This is not actually news, but I feel like I'm noticing it more. I like the book I'm reading for class this weekend (Producing and Directing the Short Film) much better than pretty much any of the books we read last term. I feel like last term most of the reading I did was for Film Studies and frankly half way through the term I stopped reading those books. Not because they weren't interesting, they were a bit. But they were dry and it was taking forever to get through them, and they were covering the same stuff that his lectures did and his lectures were very engaging. I liked the books for screenwriting, come to think of it. And I only skimmed the production book because it was all stuff I knew.

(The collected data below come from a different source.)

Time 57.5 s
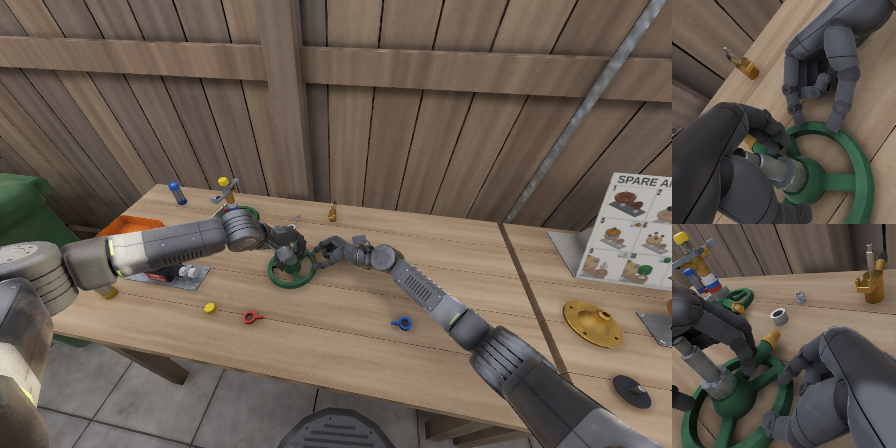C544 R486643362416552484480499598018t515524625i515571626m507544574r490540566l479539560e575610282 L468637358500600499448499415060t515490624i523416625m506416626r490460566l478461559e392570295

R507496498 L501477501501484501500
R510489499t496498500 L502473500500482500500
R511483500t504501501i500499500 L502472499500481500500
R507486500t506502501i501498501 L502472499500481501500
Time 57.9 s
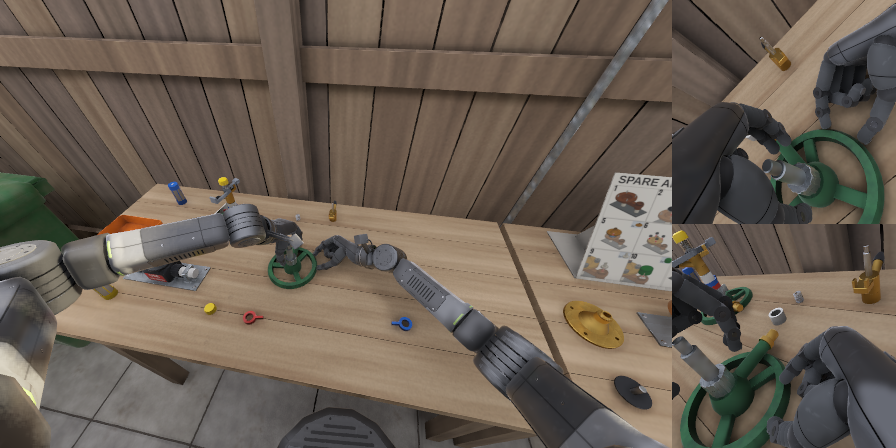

But I digress. Here's this book that I'm reading now that is very interesting and practical and immediately applicable and I still find I can't read it for more than an hour at a time. Usually even less than that because they will make some point and my mind will drift off to how it relates to my past films or how I want it to relate to my future films.

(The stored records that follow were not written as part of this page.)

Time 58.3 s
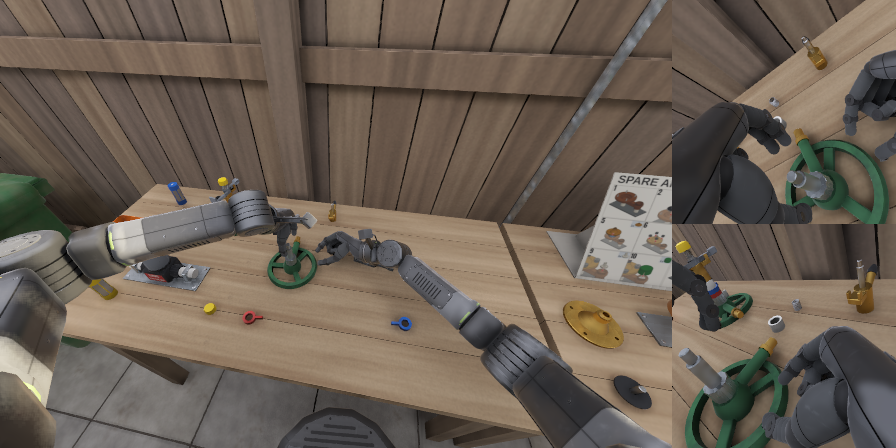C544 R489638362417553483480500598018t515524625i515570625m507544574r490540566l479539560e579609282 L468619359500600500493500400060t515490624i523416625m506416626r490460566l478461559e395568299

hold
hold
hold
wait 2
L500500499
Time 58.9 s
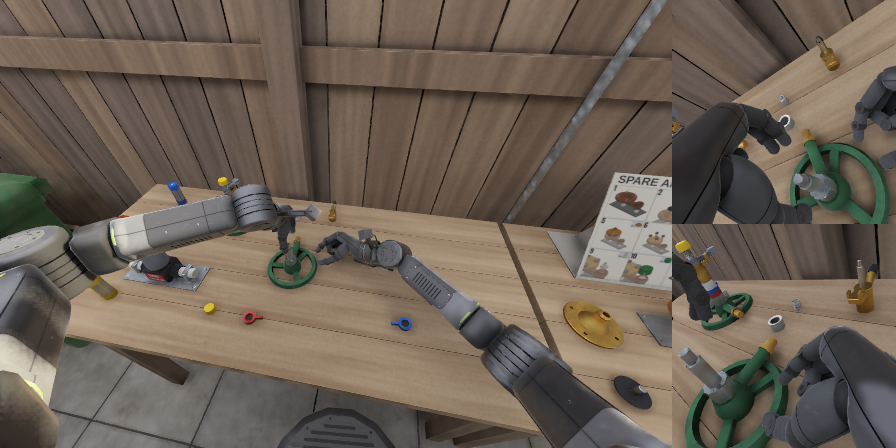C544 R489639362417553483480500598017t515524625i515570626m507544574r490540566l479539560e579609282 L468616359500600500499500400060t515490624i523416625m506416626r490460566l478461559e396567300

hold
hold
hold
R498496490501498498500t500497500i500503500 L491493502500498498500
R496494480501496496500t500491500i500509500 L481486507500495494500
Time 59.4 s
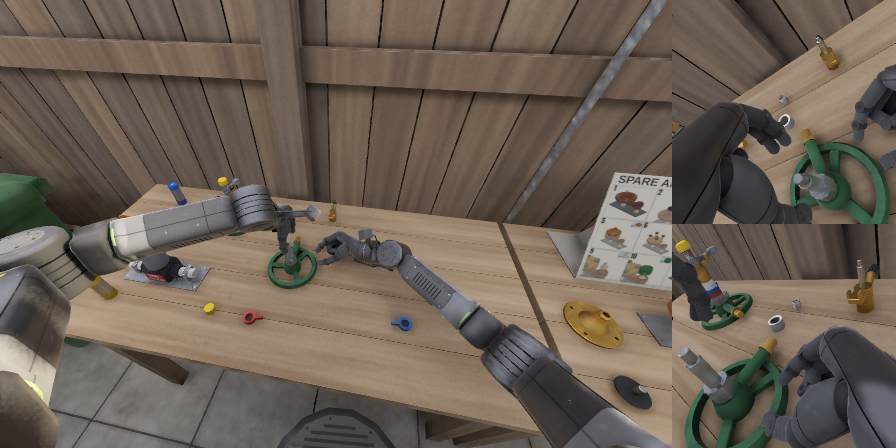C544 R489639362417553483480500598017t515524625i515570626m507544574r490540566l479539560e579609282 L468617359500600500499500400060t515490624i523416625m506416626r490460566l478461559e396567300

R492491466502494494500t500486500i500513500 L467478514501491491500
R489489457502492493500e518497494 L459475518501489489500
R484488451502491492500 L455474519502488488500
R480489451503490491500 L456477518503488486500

On the one hand I think I need better discipline to make myself sit there and slog through it. On the other hand, I don't want it to become a slog. I don't want to take the joy out of it. I guess I just need to give myself enough time so that I can read it slowly and still get it done by the time I need the information in my head.
How long are the chapters? Could you save self-reflection for after completing a chapter? Seems to me that the deeper thinking is applying it to your past/present work, so doing that means you'll get more out of it. But if you self-reflect at every interesting sentence, paragraph or page, then the self-reflection might be getting a bit of kitten-head.